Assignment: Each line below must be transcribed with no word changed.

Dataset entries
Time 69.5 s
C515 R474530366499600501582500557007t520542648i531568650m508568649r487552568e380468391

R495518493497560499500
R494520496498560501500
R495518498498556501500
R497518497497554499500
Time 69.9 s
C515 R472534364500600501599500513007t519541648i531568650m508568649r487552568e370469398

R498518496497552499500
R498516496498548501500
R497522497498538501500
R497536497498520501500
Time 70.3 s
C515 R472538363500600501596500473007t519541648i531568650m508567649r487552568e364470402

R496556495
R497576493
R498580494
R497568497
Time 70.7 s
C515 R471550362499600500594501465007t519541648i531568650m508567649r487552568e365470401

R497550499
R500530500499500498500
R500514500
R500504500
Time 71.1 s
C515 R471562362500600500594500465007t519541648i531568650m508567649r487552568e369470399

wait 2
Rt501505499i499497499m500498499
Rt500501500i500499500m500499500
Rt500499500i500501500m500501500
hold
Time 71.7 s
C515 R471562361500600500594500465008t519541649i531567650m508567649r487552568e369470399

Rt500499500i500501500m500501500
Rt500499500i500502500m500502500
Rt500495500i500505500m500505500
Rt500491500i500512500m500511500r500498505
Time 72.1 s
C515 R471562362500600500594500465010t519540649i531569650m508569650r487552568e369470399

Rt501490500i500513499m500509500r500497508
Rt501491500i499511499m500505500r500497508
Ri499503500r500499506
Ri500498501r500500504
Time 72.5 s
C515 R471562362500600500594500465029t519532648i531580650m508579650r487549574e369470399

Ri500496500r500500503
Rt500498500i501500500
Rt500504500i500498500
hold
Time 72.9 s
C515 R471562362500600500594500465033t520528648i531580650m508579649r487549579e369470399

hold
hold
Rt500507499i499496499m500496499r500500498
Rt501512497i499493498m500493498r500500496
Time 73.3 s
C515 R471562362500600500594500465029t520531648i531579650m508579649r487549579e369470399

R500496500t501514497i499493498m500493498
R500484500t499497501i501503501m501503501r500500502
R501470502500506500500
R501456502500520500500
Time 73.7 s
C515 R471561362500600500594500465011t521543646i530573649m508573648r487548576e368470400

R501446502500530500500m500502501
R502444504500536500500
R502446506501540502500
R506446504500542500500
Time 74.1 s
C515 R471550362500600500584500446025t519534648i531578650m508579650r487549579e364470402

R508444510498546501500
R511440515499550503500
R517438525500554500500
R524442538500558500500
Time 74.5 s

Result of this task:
Time 69.5 s
C515 R474530366499600501582500557007t520542648i531568650m508568649r487552568e380468391

R495518493497560499500
R494520496498560501500
R495518498498556501500
R497518497497554499500
Time 69.9 s
C515 R472534364500600501599500513007t519541648i531568650m508568649r487552568e370469398

R498518496497552499500
R498516496498548501500
R497522497498538501500
R497536497498520501500
Time 70.3 s
C515 R472538363500600501596500473007t519541648i531568650m508567649r487552568e364470402

R496556495
R497576493
R498580494
R497568497
Time 70.7 s
C515 R471550362499600500594501465007t519541648i531568650m508567649r487552568e365470401

R497550499
R500530500499500498500
R500514500
R500504500
Time 71.1 s
C515 R471562362500600500594500465007t519541648i531568650m508567649r487552568e369470399

wait 2
Rt501505499i499497499m500498499
Rt500501500i500499500m500499500
Rt500499500i500501500m500501500
hold
Time 71.7 s
C515 R471562361500600500594500465008t519541649i531567650m508567649r487552568e369470399

Rt500499500i500501500m500501500
Rt500499500i500502500m500502500
Rt500495500i500505500m500505500
Rt500491500i500512500m500511500r500498505
Time 72.1 s
C515 R471562362500600500594500465010t519540649i531569650m508569650r487552568e369470399

Rt501490500i500513499m500509500r500497508
Rt501491500i499511499m500505500r500497508
Ri499503500r500499506
Ri500498501r500500504
Time 72.5 s
C515 R471562362500600500594500465029t519532648i531580650m508579650r487549574e369470399

Ri500496500r500500503
Rt500498500i501500500
Rt500504500i500498500
hold
Time 72.9 s
C515 R471562362500600500594500465033t520528648i531580650m508579649r487549579e369470399

hold
hold
Rt500507499i499496499m500496499r500500498
Rt501512497i499493498m500493498r500500496
Time 73.3 s
C515 R471562362500600500594500465029t520531648i531579650m508579649r487549579e369470399

R500496500t501514497i499493498m500493498
R500484500t499497501i501503501m501503501r500500502
R501470502500506500500
R501456502500520500500
Time 73.7 s
C515 R471561362500600500594500465011t521543646i530573649m508573648r487548576e368470400

R501446502500530500500m500502501
R502444504500536500500
R502446506501540502500
R506446504500542500500
Time 74.1 s
C515 R471550362500600500584500446025t519534648i531578650m508579650r487549579e364470402

R508444510498546501500
R511440515499550503500
R517438525500554500500
R524442538500558500500
Time 74.5 s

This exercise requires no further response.